Fig. 5: SIM and MINFLUX nanoscopy with ReTag1 and highly fluorogenic ligands.

a Wash-free three-color SIM image of live U2OS expressing Vimentin-Halo-ReTag1 stained with 200 nM of MaP655-TMP (cyan hot), 500 nM of MaP555-Actin (orange hot), and 2 µg/mL of Hoechst33342 (red) for 1 h. Scale bar: 10 μm. b Normalized fluorescence intensities of bleaching curves fitting from SIM images of Vimentin labeled with 400 nM MaP618m-TMP (red line, shadow indicates the S.D. value) and 400 nM MaP618m-Halo (blue line, shadow indicates the S.D. value).
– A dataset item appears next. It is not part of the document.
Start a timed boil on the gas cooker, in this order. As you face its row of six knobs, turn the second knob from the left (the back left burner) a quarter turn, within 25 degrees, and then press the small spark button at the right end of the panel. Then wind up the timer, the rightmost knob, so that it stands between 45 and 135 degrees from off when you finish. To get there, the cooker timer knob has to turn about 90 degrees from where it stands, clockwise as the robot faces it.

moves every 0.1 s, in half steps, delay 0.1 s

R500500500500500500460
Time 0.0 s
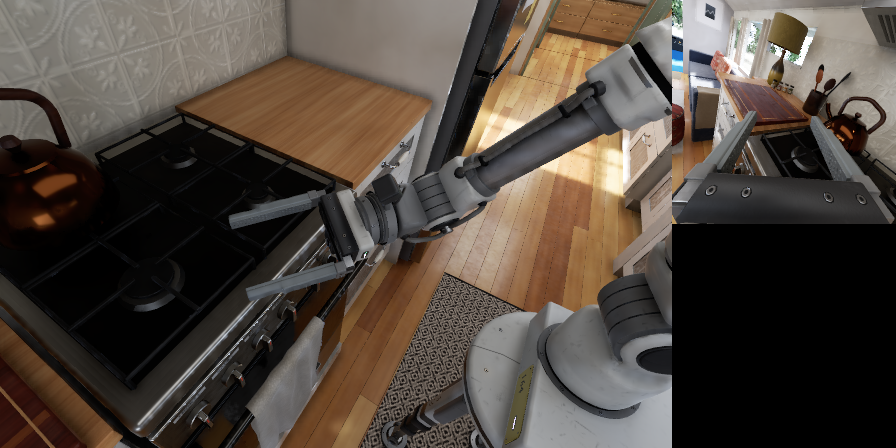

Data are presented as mean ± S.D., n= three individual experiments. c Wash-free wide field and SIM images of live U2OS cells expressing TOM20-Halo-ReTag1 stained with 200 nM MaP655-TMP. Scale bar: 10 μm. The magnified regions (white boxes) and the plot of the fluorescence signal along the line profile in (a) are shown on the right. Scale bar: 1 μm. d Time-lapse SIM imaging of live U2OS cells expressing TOM20-Halo-ReTag1 labeling with 200 nM MaP618m-TMP, scale bar: 10 μm. The biosynthesis (yellow arrow), elongation (red arrow) and fission (green arrow) of the mitochondria in the magnified regions (white box) was indicated with different time scale. Scale bar: 0.5 μm. e 2D-MINFLUX microscopy image of fixed U2OS cells expressing Vimentin-ReTag1 labeled with MaP655-TMP (2.5 nM). Confocal laser-scanning microscopy (CLSM) imaging was used as a reference. Magnification reveals Vimentin-ReTag1 with a localization precision of ∼5.0 nm. Scale bars: 0.1 μm. Source data are provided as a Source Data file.